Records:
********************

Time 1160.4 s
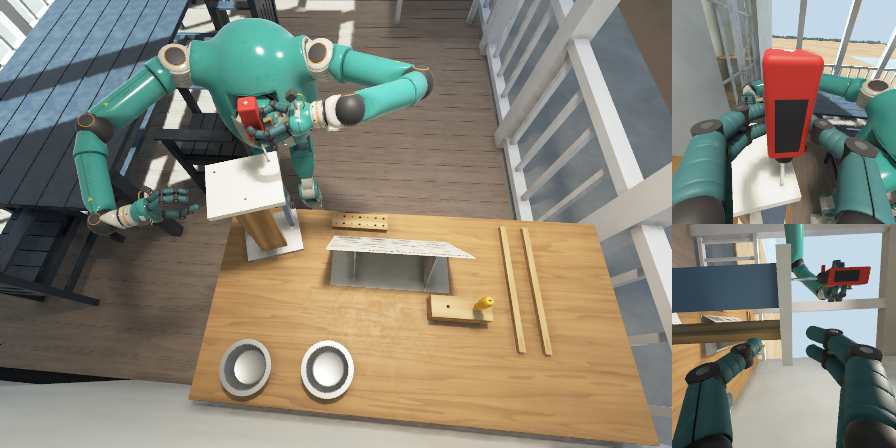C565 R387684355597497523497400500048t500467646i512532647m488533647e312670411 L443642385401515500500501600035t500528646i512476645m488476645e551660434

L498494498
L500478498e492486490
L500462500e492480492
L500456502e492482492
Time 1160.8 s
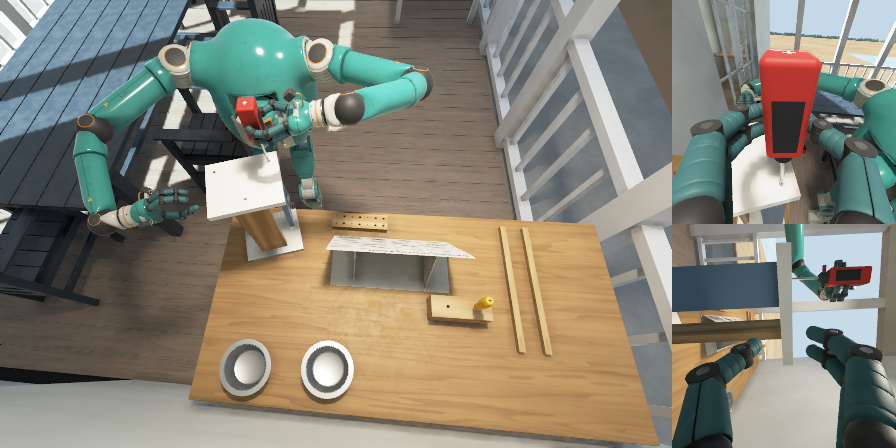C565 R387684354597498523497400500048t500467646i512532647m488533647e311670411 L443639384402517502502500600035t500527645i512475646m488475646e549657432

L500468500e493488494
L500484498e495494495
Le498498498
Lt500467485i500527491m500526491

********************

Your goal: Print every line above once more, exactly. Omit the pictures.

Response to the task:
Time 1160.4 s
C565 R387684355597497523497400500048t500467646i512532647m488533647e312670411 L443642385401515500500501600035t500528646i512476645m488476645e551660434

L498494498
L500478498e492486490
L500462500e492480492
L500456502e492482492
Time 1160.8 s
C565 R387684354597498523497400500048t500467646i512532647m488533647e311670411 L443639384402517502502500600035t500527645i512475646m488475646e549657432

L500468500e493488494
L500484498e495494495
Le498498498
Lt500467485i500527491m500526491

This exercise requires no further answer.